What to do? Is there a way out of this mess? Can we ever get back to where we were, just a few years ago?

The latest newsletter from one of our country’s greatest, most respected organizations – Focus on the Family – deserves our notice. For decades now, under the leadership of James Dobson, and now James Daly, this solid group of sociologists, counselors and experts in all things related to the family has offered advice, experienced and godly counsel, and real leadership. And now they’re calling the nation, all of us, to focus – to focus on the basics, the bottom line issues that must be addressed, if we’re to survive. If America as we’ve known it is to continue.

These five fundamentals, these basics, are:

Threats to religious liberty: If we can’t solve this one, nothing else will matter. Religious freedom is increasingly under attack, as people of simple faith face discrimination – or worse – for defending marriage and other basic values like expressing faith publicly, against militant and well-funded special interest groups. Courts and individual judges are ruling from the bench against believers – and belief itself.

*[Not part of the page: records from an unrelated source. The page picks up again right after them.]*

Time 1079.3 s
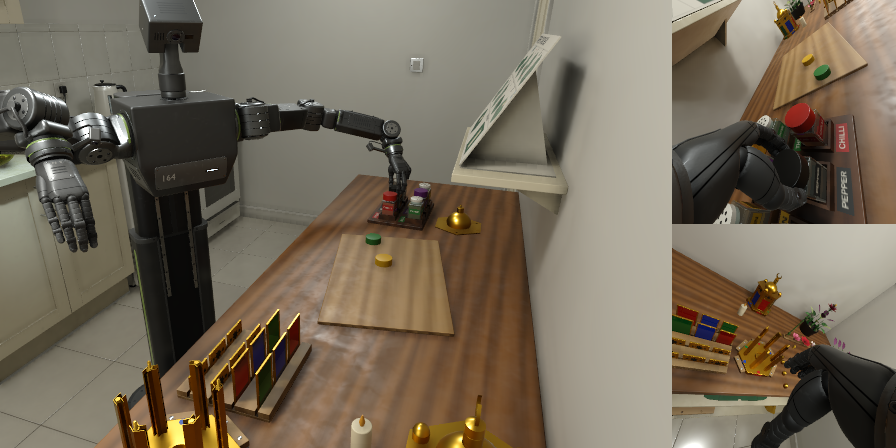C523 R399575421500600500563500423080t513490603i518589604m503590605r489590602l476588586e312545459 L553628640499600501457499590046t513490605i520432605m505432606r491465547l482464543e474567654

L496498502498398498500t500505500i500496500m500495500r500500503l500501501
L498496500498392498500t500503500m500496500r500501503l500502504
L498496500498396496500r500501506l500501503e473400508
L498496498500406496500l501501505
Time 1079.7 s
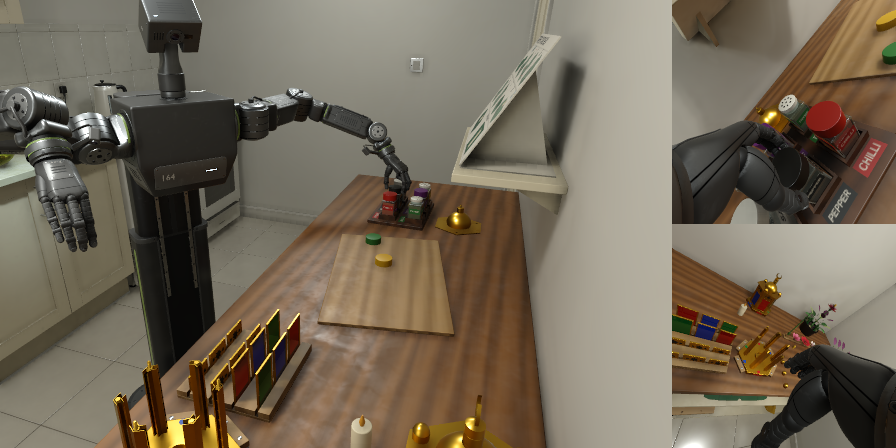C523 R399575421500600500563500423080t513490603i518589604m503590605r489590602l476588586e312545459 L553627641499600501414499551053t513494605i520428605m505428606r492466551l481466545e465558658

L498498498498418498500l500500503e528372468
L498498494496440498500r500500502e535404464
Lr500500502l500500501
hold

Parents rights in their children’s education: School choice is becoming the civil-rights issue of the day. Teachers unions, many controlled by the same special interest groups, are compelled to undermine parents’ teaching and brainwash their kids with secular, humanistic dogma instead of real American history and traditional values.

Health care: This issue is not just about providing sensible health care to all citizens; it’s about giving government unprecedented control over the whole matter, and at a cost that will bankrupt the country.

Citizenship: The freedoms we value as Americans all derive from our citizenship, and the rights guaranteed us by our Constitution. These rights come from God and have been paid for in the blood and sacrifice of our valiant men and women over two centuries. They can’t be just given away – or taken illegally.

Marriage: There is not one person in this country who wasn’t born to a father and a mother. The circumstances vary widely, of course, but the biological facts are incontrovertible. The institution of marriage between a man and a woman is the very foundation, not just of America, but the human race itself.

Focus on the Family continues to lead the legislative and judicial battles to preserve our very society. Whole states, a lot of them, are fighting the government health-care takeover, and Focus on the Family mounted a grassroots voter campaign that helped elect the new attorney general in Virginia, a new leader in the fight. Convinced that not voting responsibly from now on is just un-American, Focus on the Family is actively involved in voter registration drives this fall in states where great and needed changes can be made on Election Day.

Friend, I’m as concerned now as my parents were in 1941. We need to contact Focus on the Family (800-A-FAMILY or FocusOnTheFamily.com) and give sacrificially to support their intelligent and effective soldiering to save our nation.

We’re quickly running out of time and opportunity.